When people start looking at reservoir shocks, one of the first questions that comes up is whether to choose a remote canister design or a piggyback design. The assumption is usually that one must perform better than the other, but in most applications that's not really the right question.
Both designs exist for the same reason. They're trying to improve damping consistency by giving the shock additional oil volume and a place to manage the gas charge. Whether that reservoir is mounted directly to the shock body or connected through a hose doesn't change the basic job it's performing. If you're still getting familiar with how shocks work at a fundamental level, racing shocks explained in less than 10 minutes is worth reading before going deeper on reservoir configurations.
The performance difference between a remote canister shock and a piggyback shock is often much smaller than people expect.
Most of the time, the decision comes down to packaging, installation, clearance, and service access rather than some dramatic difference in damping capability. A lot of racers spend time looking for a performance advantage between the two when the real question is usually which one fits the application better.
The way the reservoir is packaged can influence installation, maintenance, and how easily the shock fits within a particular chassis. Those differences matter, and in some applications they matter a lot. But what usually gets overlooked is that the reservoir itself is often the bigger story than the reservoir configuration. Once you've decided a reservoir shock is appropriate for the application, choosing between a remote canister and a piggyback design becomes much more about practicality than performance.
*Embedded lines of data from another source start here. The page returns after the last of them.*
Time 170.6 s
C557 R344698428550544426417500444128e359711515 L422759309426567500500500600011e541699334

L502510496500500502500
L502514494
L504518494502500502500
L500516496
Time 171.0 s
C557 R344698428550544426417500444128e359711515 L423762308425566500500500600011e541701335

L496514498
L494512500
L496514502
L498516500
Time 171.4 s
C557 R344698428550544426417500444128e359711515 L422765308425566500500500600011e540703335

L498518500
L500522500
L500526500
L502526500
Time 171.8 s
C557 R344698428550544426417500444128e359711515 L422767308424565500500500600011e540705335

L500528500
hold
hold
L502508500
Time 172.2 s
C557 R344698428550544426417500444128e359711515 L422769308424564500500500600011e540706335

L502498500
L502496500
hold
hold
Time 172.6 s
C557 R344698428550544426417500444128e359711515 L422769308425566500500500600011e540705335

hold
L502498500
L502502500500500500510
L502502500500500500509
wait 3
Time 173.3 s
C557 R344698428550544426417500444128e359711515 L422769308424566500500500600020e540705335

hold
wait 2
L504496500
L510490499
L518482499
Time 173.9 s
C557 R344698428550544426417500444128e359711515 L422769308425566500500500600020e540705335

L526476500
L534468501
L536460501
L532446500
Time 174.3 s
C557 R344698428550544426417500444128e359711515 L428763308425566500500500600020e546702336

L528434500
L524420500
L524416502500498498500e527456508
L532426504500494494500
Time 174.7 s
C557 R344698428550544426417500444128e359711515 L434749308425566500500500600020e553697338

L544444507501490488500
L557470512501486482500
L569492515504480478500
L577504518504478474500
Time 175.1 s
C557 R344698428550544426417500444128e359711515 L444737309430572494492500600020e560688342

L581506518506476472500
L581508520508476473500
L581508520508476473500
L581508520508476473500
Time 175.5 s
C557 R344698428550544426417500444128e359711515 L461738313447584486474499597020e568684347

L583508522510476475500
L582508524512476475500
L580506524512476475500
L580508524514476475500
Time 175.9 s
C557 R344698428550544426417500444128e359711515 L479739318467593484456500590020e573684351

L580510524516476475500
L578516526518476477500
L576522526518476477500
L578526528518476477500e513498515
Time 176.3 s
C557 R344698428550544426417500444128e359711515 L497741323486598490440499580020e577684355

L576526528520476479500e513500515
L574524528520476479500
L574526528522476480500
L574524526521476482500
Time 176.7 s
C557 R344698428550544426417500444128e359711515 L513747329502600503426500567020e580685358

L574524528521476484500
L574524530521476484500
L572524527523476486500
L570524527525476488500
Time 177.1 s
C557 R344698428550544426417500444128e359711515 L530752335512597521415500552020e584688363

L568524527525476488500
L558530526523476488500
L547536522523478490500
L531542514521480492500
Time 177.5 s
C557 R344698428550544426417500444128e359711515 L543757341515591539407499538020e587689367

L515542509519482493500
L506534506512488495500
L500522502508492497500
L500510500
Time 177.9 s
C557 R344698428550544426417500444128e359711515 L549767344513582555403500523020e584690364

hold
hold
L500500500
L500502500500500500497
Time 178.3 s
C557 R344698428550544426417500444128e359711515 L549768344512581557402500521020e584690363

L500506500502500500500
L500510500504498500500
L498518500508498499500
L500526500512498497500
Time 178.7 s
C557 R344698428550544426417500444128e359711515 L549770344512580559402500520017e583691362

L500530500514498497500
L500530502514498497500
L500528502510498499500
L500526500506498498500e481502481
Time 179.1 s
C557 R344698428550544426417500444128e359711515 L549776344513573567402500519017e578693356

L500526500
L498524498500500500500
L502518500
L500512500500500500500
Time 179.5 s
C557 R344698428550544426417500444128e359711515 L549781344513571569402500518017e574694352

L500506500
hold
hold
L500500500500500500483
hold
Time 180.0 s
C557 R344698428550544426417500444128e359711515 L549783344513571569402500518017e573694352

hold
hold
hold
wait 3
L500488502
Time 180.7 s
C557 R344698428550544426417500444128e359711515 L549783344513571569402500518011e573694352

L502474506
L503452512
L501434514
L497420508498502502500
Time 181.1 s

Before comparing the two, it helps to understand why reservoirs exist in the first place.
Every shock creates heat.
As the suspension moves, oil is forced through the damping system repeatedly. Every bump, curb, braking zone, landing, transition, and direction change requires the shock to control movement by moving oil through carefully designed passages and valving. The harder the suspension works, the more heat it generates, and the more important it becomes to maintain consistent damping behavior.
A reservoir gives the shock additional fluid volume and provides space for the gas charge to remain separated from the damping oil. Those two things play a major role in helping the shock behave consistently when conditions become demanding.
The goal isn't simply to create damping force. The goal is to create predictable damping force lap after lap, run after run, and hour after hour. Suspension engineers spend a tremendous amount of time making sure the shock responds the same way regardless of whether the vehicle is leaving pit lane, running a long green-flag stint, navigating a rough trail, or spending an afternoon at the motocross track. Understanding why shocks are such a critical part of your race car setup helps explain why that consistency matters at every level of racing. Nitrogen charging is a big part of how that consistency gets maintained, and the reservoir is what gives the nitrogen somewhere to do its job without interfering with the damping oil.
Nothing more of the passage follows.